2.2 東京スカイツリー,受信確認テスト放送拡大

NHKと在京民放5社は,2013年5月の東京タワーから東京スカイツリーへの送信所移転に向けた準備として12年12月から土曜日早朝に共同で行ってきた受信確認のための試験放送を,この日から土曜日夕刻を加えた1日2回に拡大した。拡大後最初の試験放送となった2月2日に各社共同の相談窓口に寄せられた問い合わせ件数は4,987件(うち要対策件数1,308件)で,試験放送が始まった12年12月から1月までの問い合わせ件数5,856件(うち要対策件数1,348件)に迫る数字となった。

2.9 「中学生日記」が国際エミー賞を受賞

NHKのドラマ「中学生日記」が,世界の優れたテレビ番組に贈られる「国際エミー賞」の子どもシリーズドラマ部門で最優秀賞に選ばれた。「中学生日記」は2012年3月に放送終了しているが,制作にあたってきたNHK名古屋放送局は前身となる番組も含めて50年間,中学生の抱える,その時代の悩み,葛藤を描き多くの共感を得てきた。NHKでは受賞の対象となった「僕と君のメロディ」(2011年9月2日放送)を3月2日に再放送した。
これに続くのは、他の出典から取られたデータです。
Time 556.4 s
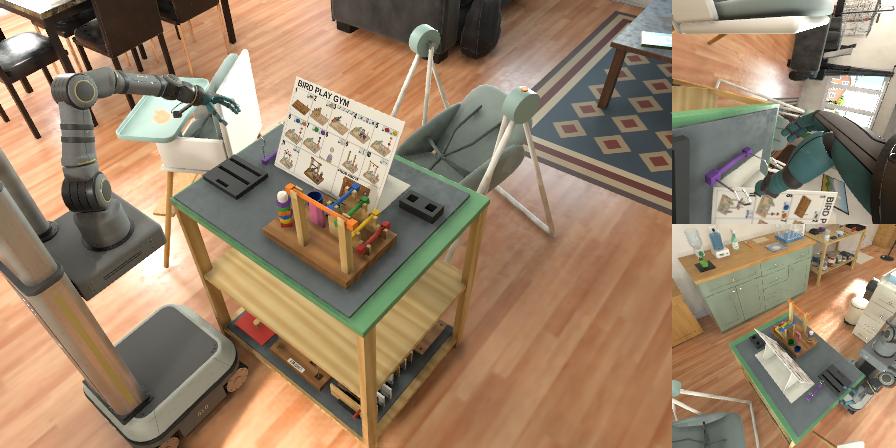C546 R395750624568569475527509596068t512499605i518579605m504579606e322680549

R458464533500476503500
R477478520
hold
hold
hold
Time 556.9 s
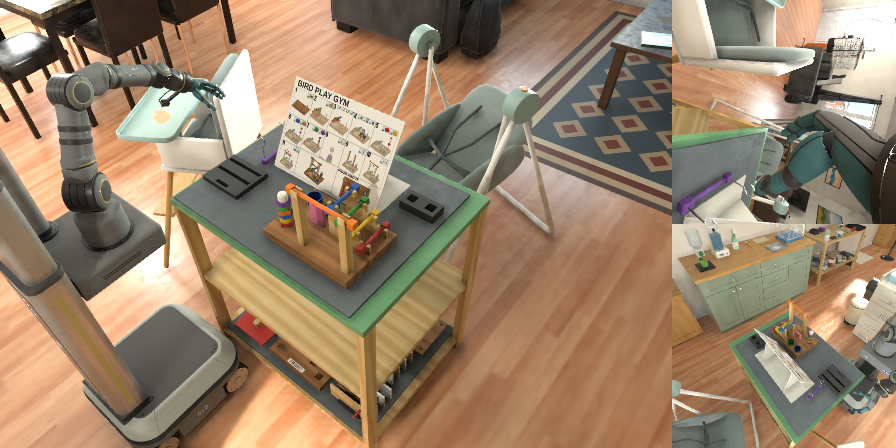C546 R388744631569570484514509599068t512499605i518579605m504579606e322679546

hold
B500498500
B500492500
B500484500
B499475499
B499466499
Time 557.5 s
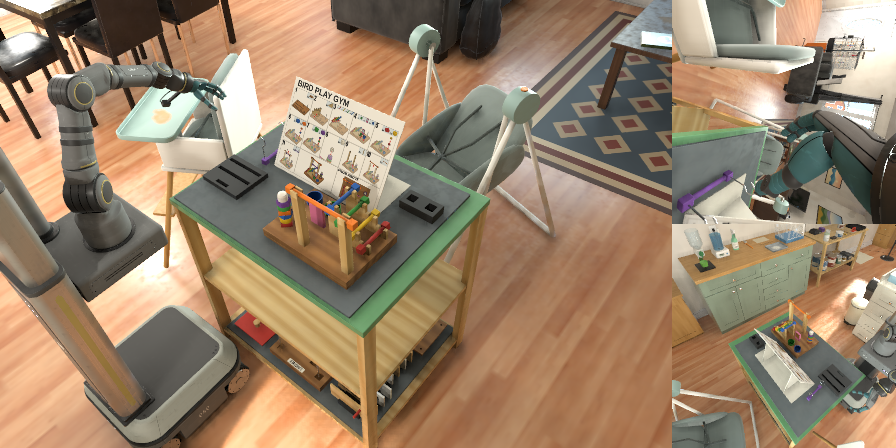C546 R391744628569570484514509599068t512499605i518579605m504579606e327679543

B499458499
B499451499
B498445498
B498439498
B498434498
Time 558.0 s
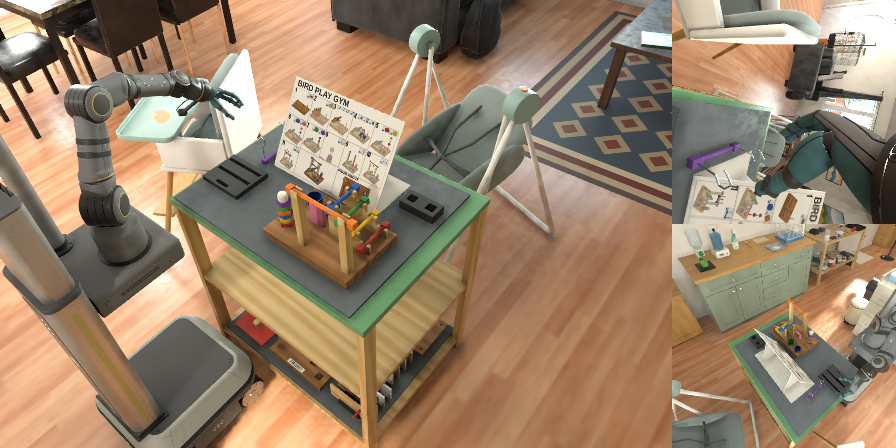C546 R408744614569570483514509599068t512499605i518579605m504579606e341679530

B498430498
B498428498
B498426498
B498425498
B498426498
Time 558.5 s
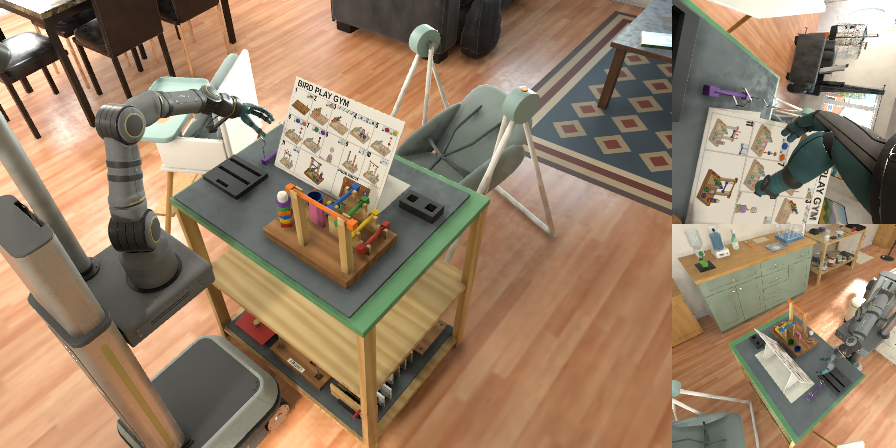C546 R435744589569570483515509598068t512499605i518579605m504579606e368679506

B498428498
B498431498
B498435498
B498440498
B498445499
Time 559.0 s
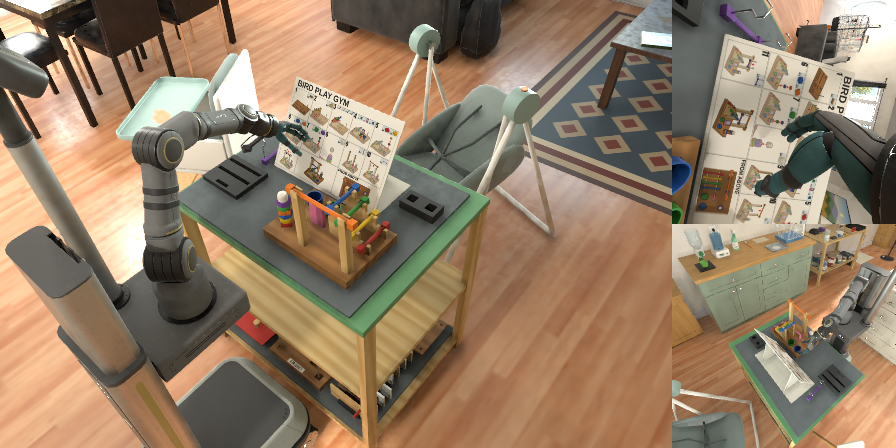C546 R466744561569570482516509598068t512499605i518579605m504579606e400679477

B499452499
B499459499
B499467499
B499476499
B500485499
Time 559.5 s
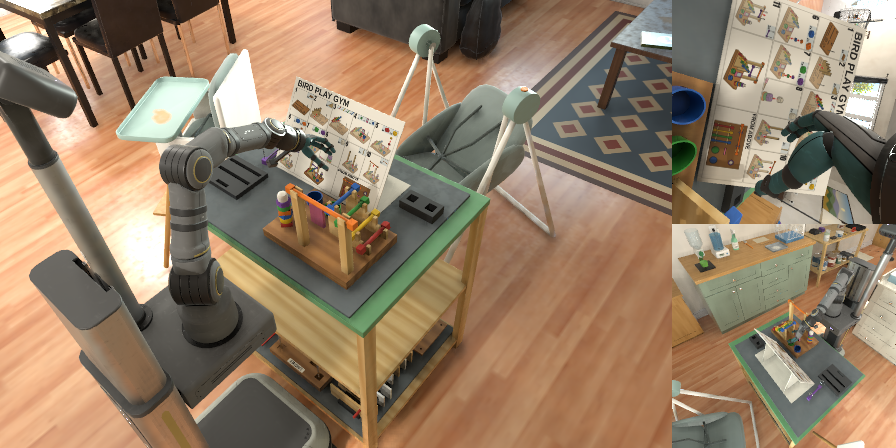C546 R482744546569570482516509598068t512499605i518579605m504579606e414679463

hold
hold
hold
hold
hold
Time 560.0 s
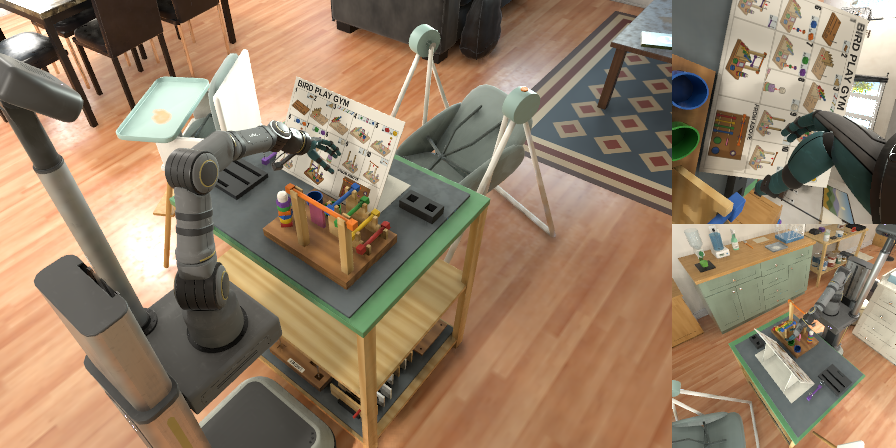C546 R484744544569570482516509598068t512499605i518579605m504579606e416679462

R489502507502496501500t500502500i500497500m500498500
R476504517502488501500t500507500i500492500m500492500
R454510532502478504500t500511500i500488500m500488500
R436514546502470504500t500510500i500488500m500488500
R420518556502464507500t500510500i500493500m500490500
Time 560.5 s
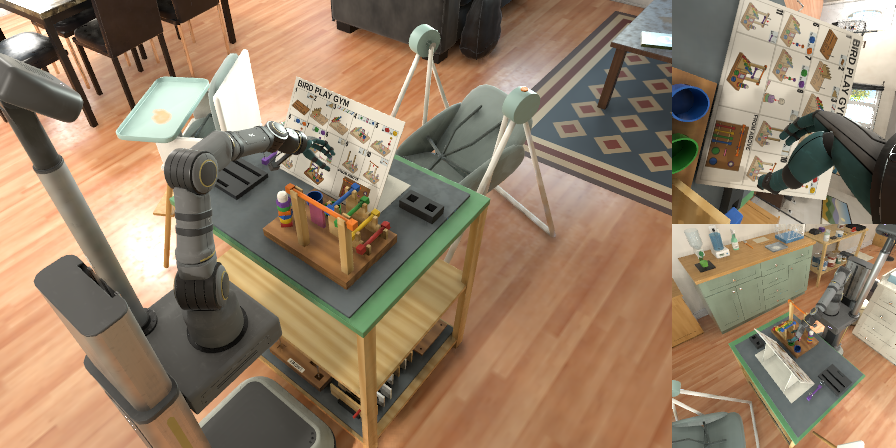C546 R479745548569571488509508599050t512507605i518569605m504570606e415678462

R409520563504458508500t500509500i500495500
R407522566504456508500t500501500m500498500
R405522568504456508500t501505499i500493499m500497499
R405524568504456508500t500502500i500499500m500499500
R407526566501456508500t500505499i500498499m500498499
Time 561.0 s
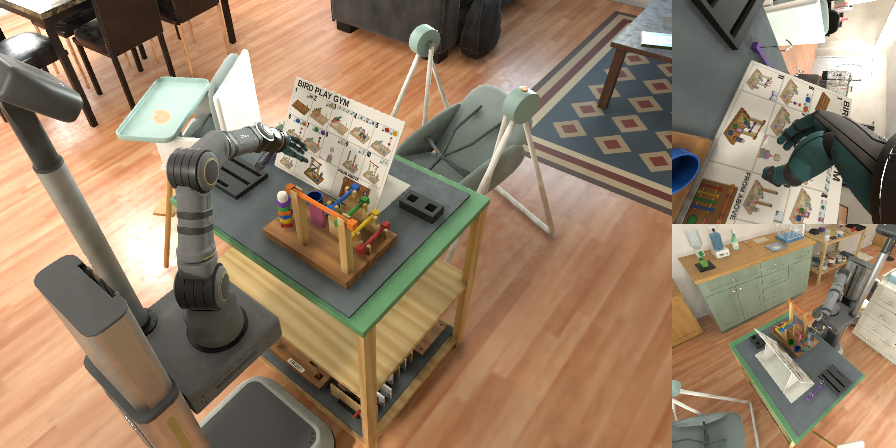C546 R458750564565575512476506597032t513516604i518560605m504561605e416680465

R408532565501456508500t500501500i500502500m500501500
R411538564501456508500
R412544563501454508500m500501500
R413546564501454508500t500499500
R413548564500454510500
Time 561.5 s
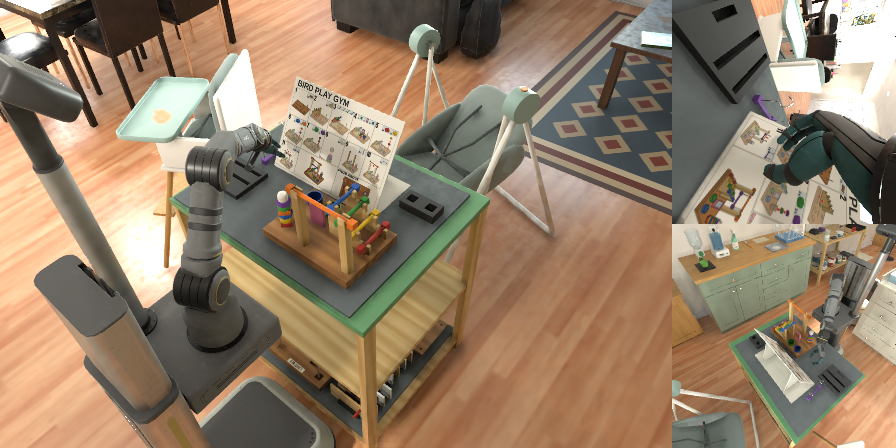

2.13 番組の海外転送サービスに関する訴訟最高裁が業者側の上告を棄却決定

国内の放送を受信し,海外の利用者に転送するサービスを,「まねきTV」「ロクラク」の名称で行っていた2業者に対し,著作権侵害にあたるとして損害賠償等を命じた知財高裁判決(2012年1月)に対する両業者の上告を退ける決定を最高裁が行った。今回の決定で著作権侵害が確定したが,問題となった著作物の権利保護と利用のあり方については,クラウドの拡大や,ネットを利用する機器,サービスの開発が加速する状況下で様々に検討が続けられている。

2.19 災害時,店舗でラジオ放送による情報提供首都圏10局とJFAが協定

日本民間放送連盟に加盟する首都圏の民放ラジオ局10社と日本フランチャイズチェーン協会(JFA)は,震度5強以上の地震や大規模な災害が発生した際,加盟するコンビニエンスストアなどの店舗でラジオを流し,情報が遮断されるおそれのある帰宅困難者に緊急情報を提供する協定を結んだ。東京,神奈川,千葉,埼玉の4都県で大手コンビニチェーンやTSUTAYA, 吉野家など19社, およそ1万7,000店舗で実施される。

2.25 アジア太平洋地域で民放コンテンツ提供へ新会社設立し放送開始

日本の民放のコンテンツをアジア太平洋地域で提供しようと,電通と民放各社などが出資して新会社を設立し,この日からシンガポールで放送を始めた。日本のプレゼンスや日本企業のブランドイメージを高めることも目的としている。放送エリアは今後,インドネシア,フィリピン,香港,マレーシア,タイ,オーストラリア,ベトナム,インド,韓国,台湾のあわせて11の国と地域に広げる予定。

2.27 「放送ネットワークの強じん化に関する検討会」始まる

東日本大震災の災害情報伝達においては,ラジオの有用性が強く認識された。一方で特にAMラジオについては,都市難聴や送信所の老朽化・更新,リスナー離れや広告収入減少などの課題が山積している。検討会第1回では,こうしたラジオ局の経営問題も含め“強靭化”を図るべきだとの意見が出された。会は今後4回行われ,6月には中間とりまとめが行われる予定。